NewsX anchor Priya Sahgal who has written about him in her book The Contenders: Who Will Lead India Tomorrow? (Simon and Schuster), said Milind Deora embodies the existential crisis of many younger leaders within the Congress. He is definitely at odds with the Old Guard’s outdated politics. But, as she noted, going to the BJP is not an option either. She added: “Himanta Biswa Sarma told me recently when he joined the BJP there was a vacuum in the northeast. There is no vacuum in the north or west that would accommodate a Deora or a Scindia or a Pilot. They would not enjoy the hallowed space they do or did in Rahul Gandhi’s Congress. So, they are really stuck between a party that is losing its relevance and a party where they would have no relevance.”

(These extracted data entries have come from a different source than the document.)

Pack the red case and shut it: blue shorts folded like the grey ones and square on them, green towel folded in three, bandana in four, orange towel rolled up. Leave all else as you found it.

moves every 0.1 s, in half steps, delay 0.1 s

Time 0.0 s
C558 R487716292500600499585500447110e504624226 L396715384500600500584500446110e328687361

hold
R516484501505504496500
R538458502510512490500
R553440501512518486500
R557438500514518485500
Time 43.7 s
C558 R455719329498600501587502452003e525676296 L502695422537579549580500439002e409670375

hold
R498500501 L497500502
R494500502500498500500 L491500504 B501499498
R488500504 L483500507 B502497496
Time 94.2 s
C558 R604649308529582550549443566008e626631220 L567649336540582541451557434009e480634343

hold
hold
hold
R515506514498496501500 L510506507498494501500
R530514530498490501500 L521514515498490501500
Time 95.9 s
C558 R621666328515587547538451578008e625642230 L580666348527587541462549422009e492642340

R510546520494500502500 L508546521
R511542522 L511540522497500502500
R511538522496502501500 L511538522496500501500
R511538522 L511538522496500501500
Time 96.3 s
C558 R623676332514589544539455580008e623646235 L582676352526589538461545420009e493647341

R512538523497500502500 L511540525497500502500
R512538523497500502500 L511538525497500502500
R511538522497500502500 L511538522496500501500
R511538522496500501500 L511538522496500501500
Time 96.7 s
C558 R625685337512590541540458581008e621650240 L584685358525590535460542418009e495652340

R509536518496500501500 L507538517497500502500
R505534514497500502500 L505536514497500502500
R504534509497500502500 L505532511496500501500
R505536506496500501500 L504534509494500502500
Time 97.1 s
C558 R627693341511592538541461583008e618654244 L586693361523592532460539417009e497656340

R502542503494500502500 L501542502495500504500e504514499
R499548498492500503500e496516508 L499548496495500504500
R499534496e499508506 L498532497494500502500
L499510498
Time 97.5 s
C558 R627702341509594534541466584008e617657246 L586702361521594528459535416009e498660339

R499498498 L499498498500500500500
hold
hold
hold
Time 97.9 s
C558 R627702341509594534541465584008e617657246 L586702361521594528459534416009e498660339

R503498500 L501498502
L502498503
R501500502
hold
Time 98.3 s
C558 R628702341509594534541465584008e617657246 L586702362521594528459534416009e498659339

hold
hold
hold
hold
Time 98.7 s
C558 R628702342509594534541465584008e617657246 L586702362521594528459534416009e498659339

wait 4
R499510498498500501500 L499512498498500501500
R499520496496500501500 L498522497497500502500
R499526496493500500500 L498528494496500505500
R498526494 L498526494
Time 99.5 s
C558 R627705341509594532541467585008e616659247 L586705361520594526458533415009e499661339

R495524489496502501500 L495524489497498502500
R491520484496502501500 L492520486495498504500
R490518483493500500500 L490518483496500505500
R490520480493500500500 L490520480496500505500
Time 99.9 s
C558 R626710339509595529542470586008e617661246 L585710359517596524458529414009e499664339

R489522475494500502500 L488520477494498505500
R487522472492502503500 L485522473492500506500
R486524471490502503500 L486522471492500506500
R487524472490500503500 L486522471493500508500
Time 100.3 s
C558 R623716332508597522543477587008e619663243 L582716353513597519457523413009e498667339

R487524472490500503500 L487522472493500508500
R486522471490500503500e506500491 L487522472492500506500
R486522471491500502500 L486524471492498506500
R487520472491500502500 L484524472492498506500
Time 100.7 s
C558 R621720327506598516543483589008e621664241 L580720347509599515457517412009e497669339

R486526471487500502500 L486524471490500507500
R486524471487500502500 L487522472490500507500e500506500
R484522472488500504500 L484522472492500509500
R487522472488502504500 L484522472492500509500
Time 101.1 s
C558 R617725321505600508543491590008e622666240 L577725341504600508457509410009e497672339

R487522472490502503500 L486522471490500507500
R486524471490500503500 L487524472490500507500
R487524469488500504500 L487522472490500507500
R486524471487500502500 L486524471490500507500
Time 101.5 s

Also read: In politics, age is just a number. Even if it is ‘young’ Rahul Gandhi’s


She was not too surprised with Milind’s recent comments or what is being seen an outreach to the BJP, whether it is his stand on Article 370 or Modi’s US trips. “He may be the last standing Nice Guy in politics, one who weighs his conscience and beliefs instead of blindly following party handouts. I recall an interview Milind gave me right before the 2017 Uttar Pradesh Assembly elections, he was the first to say the Congress needed a credible narrative of its own instead of merely criticising the Modi government. As he said: ‘Simply expecting people to vote for a party because they are disillusioned with the incumbent is not enough.’ This is a line that was later picked up by others within the Congress.”

Unfortunately for them, such is the stranglehold of one family over the party, that they are never included in the names that come up as credible alternatives.

But nothing can be ruled out in politics, so it is no surprise that Kripashankar Singh, who quit the Congress recently, speaks approvingly of Milind Deora. “His experience in various fields can be a good contribution to the nation, party and people. He’s the kind of leader the youth are looking for,” he told ThePrint.

Ah, but in which party?

The author is a senior journalist. Views are personal.